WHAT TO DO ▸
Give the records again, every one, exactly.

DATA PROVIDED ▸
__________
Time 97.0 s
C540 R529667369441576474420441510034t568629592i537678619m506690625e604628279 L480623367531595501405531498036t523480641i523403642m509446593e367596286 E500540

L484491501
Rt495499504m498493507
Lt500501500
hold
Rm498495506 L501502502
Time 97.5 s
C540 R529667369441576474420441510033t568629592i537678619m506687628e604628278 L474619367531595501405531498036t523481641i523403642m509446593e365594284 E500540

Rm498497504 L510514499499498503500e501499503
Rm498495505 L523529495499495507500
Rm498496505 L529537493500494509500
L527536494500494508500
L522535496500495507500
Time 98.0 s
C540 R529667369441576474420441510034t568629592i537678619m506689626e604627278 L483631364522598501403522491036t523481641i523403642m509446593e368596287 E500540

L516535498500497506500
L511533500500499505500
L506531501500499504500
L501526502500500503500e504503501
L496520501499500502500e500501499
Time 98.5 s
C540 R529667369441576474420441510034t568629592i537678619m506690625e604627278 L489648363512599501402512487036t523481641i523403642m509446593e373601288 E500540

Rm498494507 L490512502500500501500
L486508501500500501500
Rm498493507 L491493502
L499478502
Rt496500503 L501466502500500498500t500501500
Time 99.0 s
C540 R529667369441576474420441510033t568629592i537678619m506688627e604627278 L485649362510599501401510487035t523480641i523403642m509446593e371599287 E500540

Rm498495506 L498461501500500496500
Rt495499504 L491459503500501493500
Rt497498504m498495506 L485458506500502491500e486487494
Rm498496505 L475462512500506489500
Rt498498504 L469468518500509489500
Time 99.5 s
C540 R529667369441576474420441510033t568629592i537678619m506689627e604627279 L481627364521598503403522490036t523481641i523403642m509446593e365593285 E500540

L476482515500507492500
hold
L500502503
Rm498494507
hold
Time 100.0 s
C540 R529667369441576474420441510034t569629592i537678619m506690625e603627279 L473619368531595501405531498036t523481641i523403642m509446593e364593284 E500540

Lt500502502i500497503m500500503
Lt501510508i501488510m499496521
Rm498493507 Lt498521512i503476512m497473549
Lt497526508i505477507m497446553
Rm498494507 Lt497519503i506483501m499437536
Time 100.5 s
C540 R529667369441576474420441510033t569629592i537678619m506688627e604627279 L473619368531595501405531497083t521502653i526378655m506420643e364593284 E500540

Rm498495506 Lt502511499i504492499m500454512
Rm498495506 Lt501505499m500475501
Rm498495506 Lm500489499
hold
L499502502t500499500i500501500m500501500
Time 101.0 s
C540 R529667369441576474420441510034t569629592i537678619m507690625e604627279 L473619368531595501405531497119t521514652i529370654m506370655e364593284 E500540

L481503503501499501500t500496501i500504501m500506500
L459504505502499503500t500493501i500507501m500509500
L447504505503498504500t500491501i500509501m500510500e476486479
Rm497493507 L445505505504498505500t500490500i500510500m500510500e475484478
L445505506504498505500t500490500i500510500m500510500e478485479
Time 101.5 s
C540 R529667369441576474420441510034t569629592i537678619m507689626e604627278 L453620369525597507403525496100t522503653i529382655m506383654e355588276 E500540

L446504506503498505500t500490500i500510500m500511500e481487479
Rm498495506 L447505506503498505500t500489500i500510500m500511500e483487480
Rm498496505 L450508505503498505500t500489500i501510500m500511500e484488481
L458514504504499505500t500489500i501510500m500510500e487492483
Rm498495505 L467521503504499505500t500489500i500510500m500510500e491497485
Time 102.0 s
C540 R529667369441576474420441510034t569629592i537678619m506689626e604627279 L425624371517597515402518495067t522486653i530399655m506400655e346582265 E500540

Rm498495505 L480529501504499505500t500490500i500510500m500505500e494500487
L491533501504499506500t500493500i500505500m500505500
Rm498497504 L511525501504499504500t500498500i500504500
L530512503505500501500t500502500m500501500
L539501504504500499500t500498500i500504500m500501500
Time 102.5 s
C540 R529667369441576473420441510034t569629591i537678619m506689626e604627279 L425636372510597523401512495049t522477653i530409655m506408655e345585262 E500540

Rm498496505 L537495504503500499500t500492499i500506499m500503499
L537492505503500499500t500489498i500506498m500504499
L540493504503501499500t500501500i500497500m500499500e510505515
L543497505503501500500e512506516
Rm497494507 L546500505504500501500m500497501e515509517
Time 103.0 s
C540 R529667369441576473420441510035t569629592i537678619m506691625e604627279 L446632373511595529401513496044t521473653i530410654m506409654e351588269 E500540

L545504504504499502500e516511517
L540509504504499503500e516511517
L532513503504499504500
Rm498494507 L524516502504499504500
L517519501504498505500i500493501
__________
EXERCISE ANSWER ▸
Time 97.0 s
C540 R529667369441576474420441510034t568629592i537678619m506690625e604628279 L480623367531595501405531498036t523480641i523403642m509446593e367596286 E500540

L484491501
Rt495499504m498493507
Lt500501500
hold
Rm498495506 L501502502
Time 97.5 s
C540 R529667369441576474420441510033t568629592i537678619m506687628e604628278 L474619367531595501405531498036t523481641i523403642m509446593e365594284 E500540

Rm498497504 L510514499499498503500e501499503
Rm498495505 L523529495499495507500
Rm498496505 L529537493500494509500
L527536494500494508500
L522535496500495507500
Time 98.0 s
C540 R529667369441576474420441510034t568629592i537678619m506689626e604627278 L483631364522598501403522491036t523481641i523403642m509446593e368596287 E500540

L516535498500497506500
L511533500500499505500
L506531501500499504500
L501526502500500503500e504503501
L496520501499500502500e500501499
Time 98.5 s
C540 R529667369441576474420441510034t568629592i537678619m506690625e604627278 L489648363512599501402512487036t523481641i523403642m509446593e373601288 E500540

Rm498494507 L490512502500500501500
L486508501500500501500
Rm498493507 L491493502
L499478502
Rt496500503 L501466502500500498500t500501500
Time 99.0 s
C540 R529667369441576474420441510033t568629592i537678619m506688627e604627278 L485649362510599501401510487035t523480641i523403642m509446593e371599287 E500540

Rm498495506 L498461501500500496500
Rt495499504 L491459503500501493500
Rt497498504m498495506 L485458506500502491500e486487494
Rm498496505 L475462512500506489500
Rt498498504 L469468518500509489500
Time 99.5 s
C540 R529667369441576474420441510033t568629592i537678619m506689627e604627279 L481627364521598503403522490036t523481641i523403642m509446593e365593285 E500540

L476482515500507492500
hold
L500502503
Rm498494507
hold
Time 100.0 s
C540 R529667369441576474420441510034t569629592i537678619m506690625e603627279 L473619368531595501405531498036t523481641i523403642m509446593e364593284 E500540

Lt500502502i500497503m500500503
Lt501510508i501488510m499496521
Rm498493507 Lt498521512i503476512m497473549
Lt497526508i505477507m497446553
Rm498494507 Lt497519503i506483501m499437536
Time 100.5 s
C540 R529667369441576474420441510033t569629592i537678619m506688627e604627279 L473619368531595501405531497083t521502653i526378655m506420643e364593284 E500540

Rm498495506 Lt502511499i504492499m500454512
Rm498495506 Lt501505499m500475501
Rm498495506 Lm500489499
hold
L499502502t500499500i500501500m500501500
Time 101.0 s
C540 R529667369441576474420441510034t569629592i537678619m507690625e604627279 L473619368531595501405531497119t521514652i529370654m506370655e364593284 E500540

L481503503501499501500t500496501i500504501m500506500
L459504505502499503500t500493501i500507501m500509500
L447504505503498504500t500491501i500509501m500510500e476486479
Rm497493507 L445505505504498505500t500490500i500510500m500510500e475484478
L445505506504498505500t500490500i500510500m500510500e478485479
Time 101.5 s
C540 R529667369441576474420441510034t569629592i537678619m507689626e604627278 L453620369525597507403525496100t522503653i529382655m506383654e355588276 E500540

L446504506503498505500t500490500i500510500m500511500e481487479
Rm498495506 L447505506503498505500t500489500i500510500m500511500e483487480
Rm498496505 L450508505503498505500t500489500i501510500m500511500e484488481
L458514504504499505500t500489500i501510500m500510500e487492483
Rm498495505 L467521503504499505500t500489500i500510500m500510500e491497485
Time 102.0 s
C540 R529667369441576474420441510034t569629592i537678619m506689626e604627279 L425624371517597515402518495067t522486653i530399655m506400655e346582265 E500540

Rm498495505 L480529501504499505500t500490500i500510500m500505500e494500487
L491533501504499506500t500493500i500505500m500505500
Rm498497504 L511525501504499504500t500498500i500504500
L530512503505500501500t500502500m500501500
L539501504504500499500t500498500i500504500m500501500
Time 102.5 s
C540 R529667369441576473420441510034t569629591i537678619m506689626e604627279 L425636372510597523401512495049t522477653i530409655m506408655e345585262 E500540

Rm498496505 L537495504503500499500t500492499i500506499m500503499
L537492505503500499500t500489498i500506498m500504499
L540493504503501499500t500501500i500497500m500499500e510505515
L543497505503501500500e512506516
Rm497494507 L546500505504500501500m500497501e515509517
Time 103.0 s
C540 R529667369441576473420441510035t569629592i537678619m506691625e604627279 L446632373511595529401513496044t521473653i530410654m506409654e351588269 E500540

L545504504504499502500e516511517
L540509504504499503500e516511517
L532513503504499504500
Rm498494507 L524516502504499504500
L517519501504498505500i500493501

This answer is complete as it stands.